Poll! Which Story should I work on?

Hey, y’all! So lately I’ve actually been writing my stories for the app, which is awesome!!! No writer’s block!

However, I keep switching between two stories and that means I’m hardly getting anything actually done!

So, I turn to you, my episodians, with a poll.

Which of my two stories should I work on first and publish?

Option number one is called The Synthesia Diaries.

It revolves around a crime detective living in LA during a string of high profile bank robberies, and one day, on her off day from work, she is at the bank as it is robbed by a gang of criminals. However, as the criminals escape with the goods, Clementine (the MC) makes eye contact with the head, looking deep into the eyes of someone from her past. Who is it? You’ll have to read it to know!

The short description, (written by @hollywood.episode) is…
When a crime detective spots a fleeing criminal, she thinks nothing of it. That is until she is lead to an address, leaving her with a huge dilemma. What secrets will she uncover?

OR…

My second story: Silent Song, which revolves around a high school girl named Lavender who was born mute. Even though no words come from her lips, she has the gift of songwriting. When her and a group of her brother’s friends all join together to make a band, it feels like Lavender is at the height of her life… until everything comes crashing down because of a jealous band member.

The short description, again written by @hollywood.episode is…
At first, you’d think a girl who can’t speak would have a sad life. Wrong! Lavender’s life is taking off. But every dream has to end. What happens when her dreams get shattered?

Which would you like to read?

  • The Synthesia Diaries
  • Silent Song
  • Neither? :frowning:

0 voters

Leave a comment down below about my stories, suggestions to improve, or anything. I want to hear from y’all!

2 Likes

Both of your stories sound interesting! Maybe u can start with either 1 of this story then begin with the other one? :smiley: :heart:

1 Like

The problem is I’ve written about a chapter of both of them, so it’s not even like I’ve got more of one than the other. :sweat_smile:

Thank you for the compliment!

Continue to chapter 2 for 1 of it then the other.
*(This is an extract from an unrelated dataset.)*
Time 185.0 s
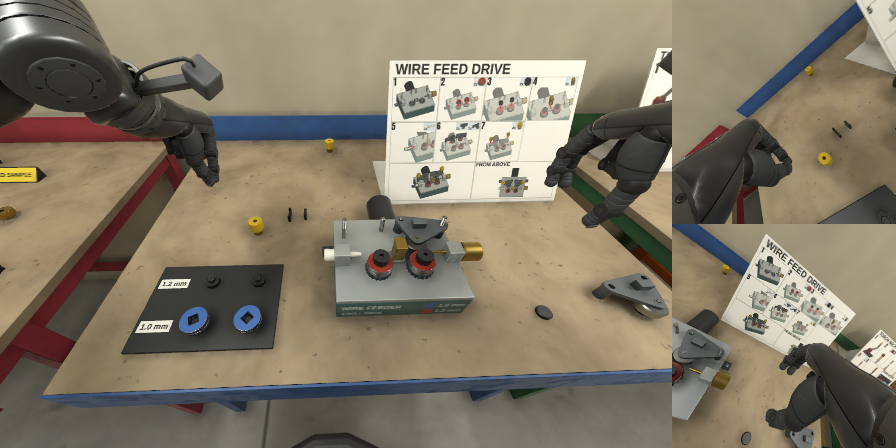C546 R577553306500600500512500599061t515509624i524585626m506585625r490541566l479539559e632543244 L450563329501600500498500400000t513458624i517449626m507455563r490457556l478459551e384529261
Good luck! I’m sure readers will love your stories :smiley:

1 Like

I like your thinking. Then I don’t have to pick. :joy: God knows how indecisive I am.

Hehe u can start with the ones with most votes in your poll.

1 Like

I’m just gonna bump this so more people can see it. :joy::joy:

Bumpity bump!

I kind of really like the premise of the Synthesia Diaries. It looks like the kind of story that has so much room for creativity, suspense, comedy, mystery, tension, thrill😃…
and who doesn’t love a morally grey well written character (the criminal she might know)?:joy:

I swear that premise makes me wish that I’d come up with it😁

Also, this is just my opinion, the short summary you’ve given for Synthesia Diaries could bring in a lot more reads if you chose to use it instead as the story’s description. It really gives the readers just enough information to give them an idea of what the story is about but enough to get them to want to find answers by reading.

:innocent::yellow_heart: Again that’s just my opinion, as the author you can do whatever you want.

3 Likes

Since the story description Can only be 180 characters or around there, it’s hard to fit everything in the description that I want to.

Thank you so much for the compliment though! I always want to write the stories and the characters that make people envious that they didn’t think of it. :joy::joy::joy:

2 Likes

What of

LAPD’s finest Clementine insert surname finds herself in the middle of the biggest bank robbery the city has ever seen. And at the head of the gang is someone she just might know.

If her surname is short enough to fit the characters in [insert surname] then it’ll be 180 characters.

1 Like

Huh, that sounds cool! And that includes everything in my long description which makes it interesting?

1 Like

:joy: since you clarified why it has to be 180 characters I tried to limit it to the main plot points in your summary. 1. That she’s in law enforcement
2. The inciting incident that sets the story in motion - the bank robbery
3. That she might know one of the criminals.

What I actually thought was the most interesting part of your summary was the dynamics between your characters. It hints at the tension between them that’s bound to unfold in the story because she’s for the law and he’s against the law. Reading your summary made me want to buy a front row ticket to see that tension unfold :joy:.

2 Likes

Sounds great! Thank you so much for helping me! I hope you’ll like my story when it comes out!

1 Like

:hugs: Can’t wait. Good luck with the writing

1 Like

This topic was automatically closed 30 days after the last reply. New replies are no longer allowed.